А Тиффани останется ангелом и через двадцать лет. До самой смерти. Господь неутомимо посылает испытания всем живым. Он почти как тот русский — оборванный и безжалостный. Он посылает на землю ангелов — посылает в самую грязь, сосать и раздвигать ноги, сбывать краденое, сидеть в тюрьме, умирать от болезней. Но хрупкие существа все равно остаются ангелами, даже когда рожают детишек и у них отвисают сиськи.
Плейг поворочался, сел и нашарил под кроватью сверток. Вещи нужно переложить подальше, легавые наверняка сунут свой нос и сюда.

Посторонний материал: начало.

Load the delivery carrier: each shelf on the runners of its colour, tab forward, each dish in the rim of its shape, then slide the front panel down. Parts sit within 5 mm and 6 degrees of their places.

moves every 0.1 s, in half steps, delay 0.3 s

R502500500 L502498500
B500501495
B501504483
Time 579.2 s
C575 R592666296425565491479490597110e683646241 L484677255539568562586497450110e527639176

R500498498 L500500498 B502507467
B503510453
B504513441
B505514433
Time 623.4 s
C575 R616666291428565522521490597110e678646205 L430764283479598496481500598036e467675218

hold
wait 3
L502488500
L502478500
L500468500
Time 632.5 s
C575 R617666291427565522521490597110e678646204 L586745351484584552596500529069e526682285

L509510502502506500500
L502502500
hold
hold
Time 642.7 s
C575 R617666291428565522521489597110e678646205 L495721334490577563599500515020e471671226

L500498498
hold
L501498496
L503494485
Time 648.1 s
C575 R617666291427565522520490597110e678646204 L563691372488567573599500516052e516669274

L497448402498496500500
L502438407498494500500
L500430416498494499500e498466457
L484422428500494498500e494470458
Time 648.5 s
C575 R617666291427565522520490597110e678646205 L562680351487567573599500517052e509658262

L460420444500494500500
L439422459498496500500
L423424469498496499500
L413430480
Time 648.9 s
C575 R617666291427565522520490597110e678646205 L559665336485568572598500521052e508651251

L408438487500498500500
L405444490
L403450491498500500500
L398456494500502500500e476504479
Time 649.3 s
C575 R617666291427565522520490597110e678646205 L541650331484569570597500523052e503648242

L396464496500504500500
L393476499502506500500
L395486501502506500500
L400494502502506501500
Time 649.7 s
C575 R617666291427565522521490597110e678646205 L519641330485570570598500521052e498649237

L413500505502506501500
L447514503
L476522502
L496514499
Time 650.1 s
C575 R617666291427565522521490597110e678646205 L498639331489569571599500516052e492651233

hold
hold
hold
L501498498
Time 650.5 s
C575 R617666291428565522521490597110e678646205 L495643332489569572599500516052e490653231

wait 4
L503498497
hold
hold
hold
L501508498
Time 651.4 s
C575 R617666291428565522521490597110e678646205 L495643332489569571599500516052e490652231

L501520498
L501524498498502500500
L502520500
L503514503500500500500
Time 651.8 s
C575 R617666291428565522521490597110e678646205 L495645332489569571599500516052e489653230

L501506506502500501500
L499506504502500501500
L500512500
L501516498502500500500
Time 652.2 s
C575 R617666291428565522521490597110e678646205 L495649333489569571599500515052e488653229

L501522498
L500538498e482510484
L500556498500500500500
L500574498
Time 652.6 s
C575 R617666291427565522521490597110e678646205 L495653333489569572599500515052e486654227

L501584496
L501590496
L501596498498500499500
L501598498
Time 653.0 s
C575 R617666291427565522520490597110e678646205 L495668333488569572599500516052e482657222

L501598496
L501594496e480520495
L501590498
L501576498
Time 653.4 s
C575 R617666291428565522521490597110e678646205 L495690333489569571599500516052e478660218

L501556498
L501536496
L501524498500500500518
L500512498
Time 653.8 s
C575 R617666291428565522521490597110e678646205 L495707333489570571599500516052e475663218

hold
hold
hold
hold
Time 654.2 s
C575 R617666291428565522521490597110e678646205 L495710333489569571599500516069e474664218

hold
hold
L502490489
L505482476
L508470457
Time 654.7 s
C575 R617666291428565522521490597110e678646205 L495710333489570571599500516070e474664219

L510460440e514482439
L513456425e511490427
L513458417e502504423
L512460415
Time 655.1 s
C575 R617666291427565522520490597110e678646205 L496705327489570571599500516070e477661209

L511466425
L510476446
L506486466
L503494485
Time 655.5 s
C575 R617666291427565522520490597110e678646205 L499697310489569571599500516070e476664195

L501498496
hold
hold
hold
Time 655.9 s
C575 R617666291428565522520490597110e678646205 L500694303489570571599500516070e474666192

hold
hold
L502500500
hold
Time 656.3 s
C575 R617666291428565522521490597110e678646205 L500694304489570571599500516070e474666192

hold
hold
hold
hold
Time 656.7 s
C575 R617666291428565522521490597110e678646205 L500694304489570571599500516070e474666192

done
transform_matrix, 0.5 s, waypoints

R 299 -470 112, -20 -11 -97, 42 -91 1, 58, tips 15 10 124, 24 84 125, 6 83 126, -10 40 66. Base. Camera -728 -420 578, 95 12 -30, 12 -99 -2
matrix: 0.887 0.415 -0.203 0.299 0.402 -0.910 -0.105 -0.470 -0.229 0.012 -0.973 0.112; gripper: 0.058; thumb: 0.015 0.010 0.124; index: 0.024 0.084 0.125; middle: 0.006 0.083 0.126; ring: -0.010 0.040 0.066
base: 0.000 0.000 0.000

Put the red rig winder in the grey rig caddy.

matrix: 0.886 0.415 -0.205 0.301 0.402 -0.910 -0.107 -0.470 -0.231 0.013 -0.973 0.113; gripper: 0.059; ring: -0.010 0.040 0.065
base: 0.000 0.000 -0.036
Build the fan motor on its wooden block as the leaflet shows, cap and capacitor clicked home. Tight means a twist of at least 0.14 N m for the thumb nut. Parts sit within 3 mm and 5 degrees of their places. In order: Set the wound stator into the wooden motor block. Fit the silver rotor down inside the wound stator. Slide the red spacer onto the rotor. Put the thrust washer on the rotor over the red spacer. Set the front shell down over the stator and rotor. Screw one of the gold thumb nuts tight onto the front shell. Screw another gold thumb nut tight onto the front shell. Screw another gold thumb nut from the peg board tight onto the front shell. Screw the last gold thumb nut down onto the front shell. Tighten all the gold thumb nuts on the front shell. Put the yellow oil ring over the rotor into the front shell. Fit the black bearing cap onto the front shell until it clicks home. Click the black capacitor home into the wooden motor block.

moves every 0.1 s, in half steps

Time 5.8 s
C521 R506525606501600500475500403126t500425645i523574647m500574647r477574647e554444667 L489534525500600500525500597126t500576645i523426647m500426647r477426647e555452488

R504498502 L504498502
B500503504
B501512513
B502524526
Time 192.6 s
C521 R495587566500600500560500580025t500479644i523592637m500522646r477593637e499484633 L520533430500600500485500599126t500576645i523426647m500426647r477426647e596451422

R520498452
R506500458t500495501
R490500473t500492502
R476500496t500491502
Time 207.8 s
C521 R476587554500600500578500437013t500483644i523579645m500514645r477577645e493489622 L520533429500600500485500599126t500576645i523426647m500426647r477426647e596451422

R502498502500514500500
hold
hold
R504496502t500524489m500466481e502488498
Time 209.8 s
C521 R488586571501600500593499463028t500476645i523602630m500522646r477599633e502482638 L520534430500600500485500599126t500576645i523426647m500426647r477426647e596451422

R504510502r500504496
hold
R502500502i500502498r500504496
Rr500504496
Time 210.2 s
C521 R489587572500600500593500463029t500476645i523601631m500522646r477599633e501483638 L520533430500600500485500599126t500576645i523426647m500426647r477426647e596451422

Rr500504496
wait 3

Он занялся делом и оно успокаивало. Хотелось курить, но Плейг отказался от табака, когда все сложилось. Всё та же смешная цепочка случайностей, что когда-то привела тринадцатилетнего юнца учеником в мастерскую на Госсет-стрит. Сопляк складывал заготовки под навесами, а она была еще совсем маленькой — хорошенький ребенок, ежедневно бегающий к булочнику с зажатыми в кулачке пенни. Ее дед владел лавкой, запущенной и грязной, но сама девчушка была ухоженной, сытой и даже казалась веселой. Забавная кроха, с мордашкой которую невозможно забыть. Плейг (тогда еще не Плейг) проработал на Госсет-стрит не так долго. Ушел в паяльную мастерскую, потом стал учеником механика. Потом случилась та неприятность с хозяином, и молодой подмастерье счел уместным срочно завербоваться в первый попавшийся полк Её Величества. Возможно, это был не самый лучший выбор, но есть ли смысл сожалеть? Казармы, военные мастерские, потом Крым… Невидимая цепочка случайностей неумолимо вела к неизбежному…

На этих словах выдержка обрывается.